2016 Archive : Deep Sea Oil Facility – Steerage and Control System

Project Details

Fabric 1

High Tenacity nylon (special design for highest strength - 610 grams/m2
Producer: W Wiggins Ltd
Supplier: W Wiggins Ltd

Fabric 2

Dyneema Rope - (specially designed)40mm 162 ton Break Load, 7mm 7.5 ton Break Load
Producer: Hampijdan (NZ) Ltd
Supplier: Hampijdan (NZ) Ltd

Fabric 3

Spectra Webbing 50mm (specially designed)
Producer: Webbings and Tape
Supplier: Webbings & Tape

Fabric 4

PTFE
Producer: W Wiggins Ltd
Supplier: W Wiggins Ltd

Fabric 5

PVC Coated Polyester
Producer: Gale Pacific NZ Ltd
Supplier: Gale Pacific NZ Ltd

Engineer Name 1
Bill Coppins

Engineer Company 1
Coppins Sea Anchors Ltd

Design Name
Bill Coppins

Design Company
Coppins Sea Anchors Ltd

Fabrication Name
Ryan Coppins

Fabrication Company
Coppins Sea Anchors Ltd

Project Manager Name
Bill Coppins

Project Manager Company
Coppins Sea Anchors Ltd

Installation Name
Ryan Coppins, Bill Coppins

Installation Company
Coppins Sea Anchors Ltd

Please describe the project specifications

Whichever way you look at it, the vessel is massive. It is 886 feet long (270 meters – that’s 2½ football fields) and 170 feet wide (52 meters). Gross tonnage is over 100,000 tons. It is designed to process oil at sea, and can be connected to up to a hundred oil wells. Once in place it can handle 130,000 barrels of oil and 220 million standard cubic feet of gas a day. On our initial visit, prior to its departure from Korea, there were 1000 people working on this vessel.
Our challenge is just as massive. The vessel will travel half-way round the world, from Asia to the North Sea. There is a risk of damage on the way which could cause loss of control, and pose risks to lives, the vessel, and the environment. Storms are likely. Our job is to design and deliver a system that will not just stabilize this vessel in case of emergency, but steer it as well. The system will have to be based on the drag force required to control the FPSO in extreme conditions balanced with enabling the two 20,000 hp plus tugboats towing it to conserve fuel consumption and travel time. This will depend on less than 1 tons of fabric; to control such a vessel it will have to be very, very strong.
And we do not believe a conventional sea anchor will work adequately here. We will need to design a radical new system. We will have to test and demonstrate this and obtain the client’s approval, then manufacture and deliver it to Korea, and provide training. Time is limited. It’s a challenge we relish.

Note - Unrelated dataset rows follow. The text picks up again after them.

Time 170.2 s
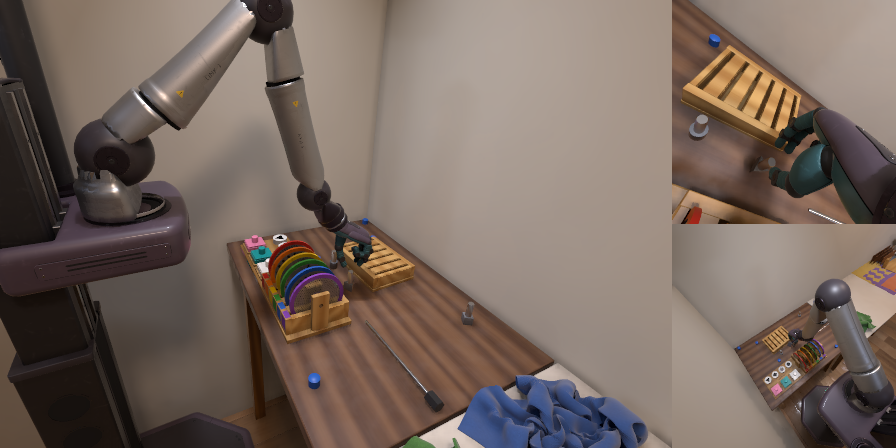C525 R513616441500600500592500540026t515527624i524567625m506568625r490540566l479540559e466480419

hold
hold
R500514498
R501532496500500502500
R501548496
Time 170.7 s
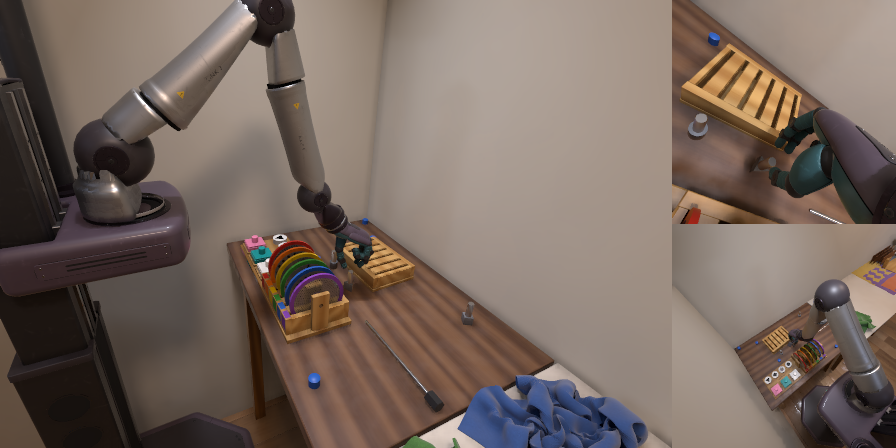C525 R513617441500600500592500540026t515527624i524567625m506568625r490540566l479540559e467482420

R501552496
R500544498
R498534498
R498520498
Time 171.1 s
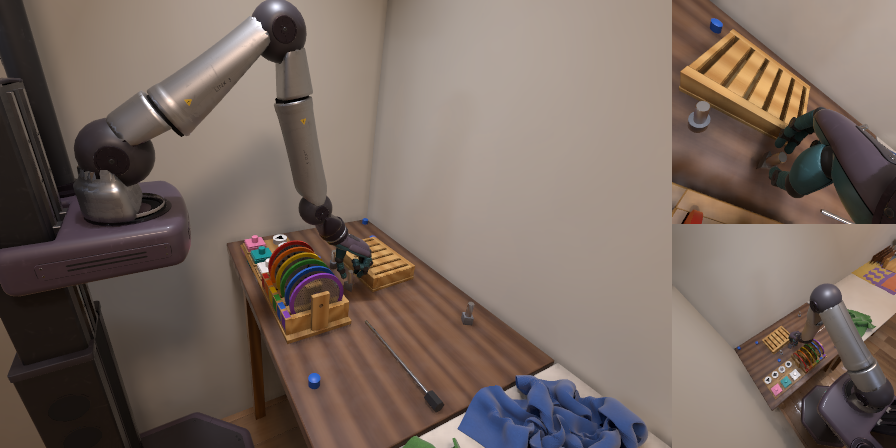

What was the purpose of this project? What did the client request?

The client is a leading international oil company. Its goal is to extend the life of deepwater oilfields west of the Shetland Islands, and to bring on further production from other fields in the area. To do this, the company had to replace its existing Floating Production, Storage and Offloading vessel (FPSO). A new state-of-the-art vessel was constructed in Korea, to be towed from there to this area.
This huge new vessel has a ‘moon pool’ in its hull (a large area within the hull, giving direct access to the sea below), into which numerous oil wells can be connected. This moon pool, though, could critically affect the lateral stability of the FPSO when under tow, therefore risking the safety of vessel and crew, as well as third party assets and the environment.
Structures called ‘brakers’ are fitted at the rear of the vessel to generate drag and minimise such risks in extreme conditions. But either of the brakers (or both) could be lost or damaged, due to environmental forces or accident, such as in a collision with a partly-submerged container. This would mean a loss of control and efficiency, and other serious impacts.
At this point an emergency steerage and control system is needed, to control yaw motions, provide stability, and make the tow manageable. The system would have to control the vessel in winds of up to Force 11 on the Beaufort scale. Following a worldwide search, the oil company approached our (very small) company to design and supply such a system.
After extensive research, development and testing, we determined - and could prove - that the conventional system the client had proposed would provide insufficient control. An entirely new system was required to provide the steerage and safety needed. This would combine a number of unique design features, including an entirely new and radical shape for its fabric components. We were able to demonstrate that this would out-perform any such system previously developed.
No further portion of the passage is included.